LONDON: By their words and actions, George Bush and senior US administration officials may be doing more to terrify American citizens than the Al Qaeda terrorists they have vowed to destroy.
In particular, John Ashcroft’s assertions about the alleged “dirty bomber”, Abdullah al-Muhajir, require close scrutiny. The attorney-general claims a “plot” to attack the US with a radioactive weapon was foiled by al-Muhajir’s arrest. But deputy defence secretary Paul Wolfowitz is more circumspect. “It was not an actual plan,” he says.
FBI director Robert Mueller is vaguer still. “It had not got, as far as we know, much past the discussion stage, but there was substantial discussion.”
Is Al-Muhajir to be charged therefore with the hitherto unfamiliar offence of talking? Or is there more substantial evidence to suggest prospective wrongdoing? Unfortunately Ashcroft and his colleagues, by denying al-Muhajir legal counsel and a public hearing and by locking him up indefinitely, have ensured that such questions cannot be answered. This they do in the name of national security.

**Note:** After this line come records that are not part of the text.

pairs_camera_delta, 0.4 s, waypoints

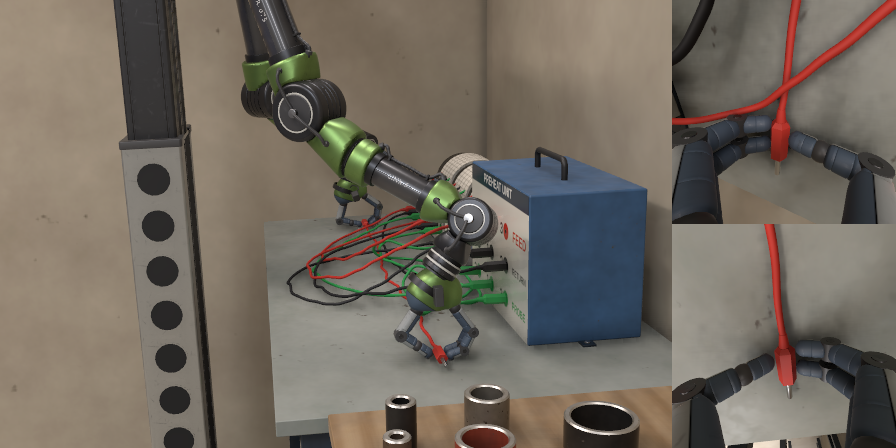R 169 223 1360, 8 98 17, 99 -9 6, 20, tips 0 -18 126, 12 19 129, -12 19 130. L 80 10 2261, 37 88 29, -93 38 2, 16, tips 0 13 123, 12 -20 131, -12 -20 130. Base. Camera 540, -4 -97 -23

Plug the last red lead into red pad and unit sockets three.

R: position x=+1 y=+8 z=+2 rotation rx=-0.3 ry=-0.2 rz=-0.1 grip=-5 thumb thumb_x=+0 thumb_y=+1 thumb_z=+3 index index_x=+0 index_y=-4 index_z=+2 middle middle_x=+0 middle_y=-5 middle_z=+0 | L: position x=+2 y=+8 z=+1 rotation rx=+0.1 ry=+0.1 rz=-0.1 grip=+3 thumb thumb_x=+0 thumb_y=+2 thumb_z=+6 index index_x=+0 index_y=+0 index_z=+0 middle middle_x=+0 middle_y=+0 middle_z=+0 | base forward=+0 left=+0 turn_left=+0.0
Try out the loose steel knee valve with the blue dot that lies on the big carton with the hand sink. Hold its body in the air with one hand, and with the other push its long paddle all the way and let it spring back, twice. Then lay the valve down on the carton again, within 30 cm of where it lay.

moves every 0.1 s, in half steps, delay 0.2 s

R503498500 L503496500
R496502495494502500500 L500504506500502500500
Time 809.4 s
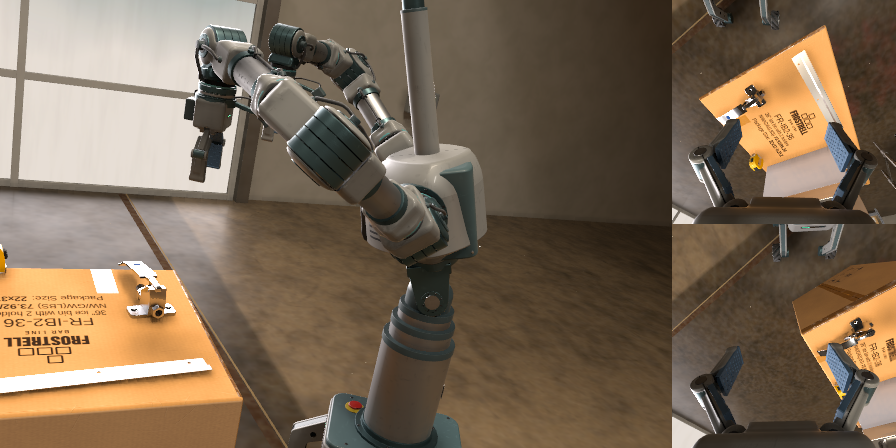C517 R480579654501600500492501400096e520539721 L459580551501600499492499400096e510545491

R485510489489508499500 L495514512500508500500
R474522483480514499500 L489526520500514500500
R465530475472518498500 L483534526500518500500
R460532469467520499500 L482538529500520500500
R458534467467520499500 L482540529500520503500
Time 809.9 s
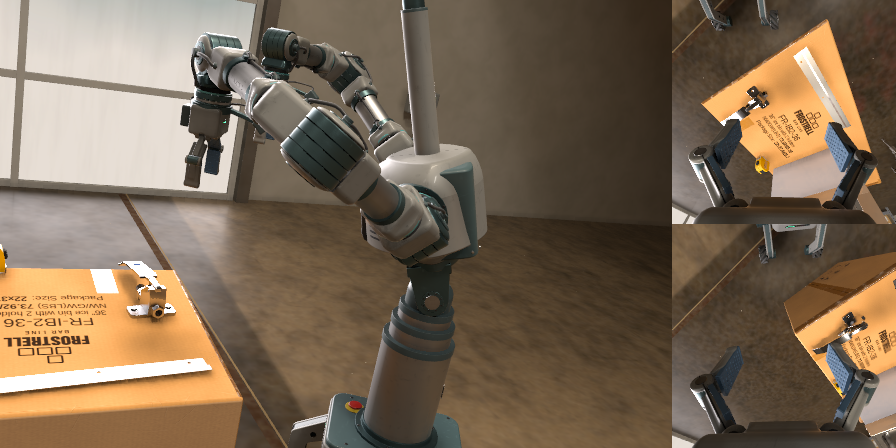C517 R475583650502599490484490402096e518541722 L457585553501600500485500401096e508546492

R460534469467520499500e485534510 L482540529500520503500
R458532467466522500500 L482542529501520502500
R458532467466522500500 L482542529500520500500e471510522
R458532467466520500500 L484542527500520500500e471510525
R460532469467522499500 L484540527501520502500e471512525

Yet by this and similar actions they undermine their cause, boost Al Qaeda’s credibility, scandalize the US constitution, and intensify the anxiety all Americans share about possible repeat attacks. Perhaps another terrible outrage really was forestalled. But the point is, how is the public to know?
The Bush administration’s feckless attitude to civil liberties and the law, symbolized by its Guantanamo Bay prison camp, is far from being the only frightening aspect of current policy.
Bush’s West Point speech on June 1 made clear that this administration now feels itself justified in threatening, and attacking without warning, states and individuals anywhere, any time if, in its unaccountable, secretly-sourced wisdom, it judges them to constitute a potential security risk.
Bush’s aggressive rhetoric about the “evil axis”, “unbalanced dictators”, “mad tyrants”, and unidentified foes seeking the “catastrophic power to strike at great nations” stokes rather than reduces fear. By threatening pre-emptive strikes, even to the irresponsible extent of using tactical nuclear weapons, Bush foments international instability, encourages copycat behaviour by vassal governments, and invites pre-emptive pre-emption by hidden enemies.
Thus is international law, like US domestic law, subverted, no doubt to the terrorists’ silent delight. This is not leadership. It is scare tactics borne, perhaps, of an unpleasant mix of political calculation and something approaching private panic.
What is needed now is backbone — a little less of febrility in Washington, a little more of fortitude and calm resolve.
Nobody doubts the reality of the terrorist menace; the potential horror of weapons of mass destruction in the wrong hands is plain to all. But curbing proliferation means, for example, fully funding the Nunn-Lugar programme for weapons disposal (which Bush initially opposed) and extending it beyond the old Soviet sphere.
Beating terrorism requires painstaking collective diplomacy and intelligence-gathering, not go-it-alone militarism. Sound leadership means respecting and building on America’s democratic strengths, not emphasising America’s vulnerability to justify the undercutting of its traditions.
Too much of what Bush and his officials say, including the al-Muhajir case, looks politically-driven, partly by a belatedly rising tide of domestic criticism, partly by a rightwing agenda. Too much of what they do lacks perspective. When fear usurps reason and becomes the ruling principle of governance, terrorism wins.—Dawn/The Guardian News Service.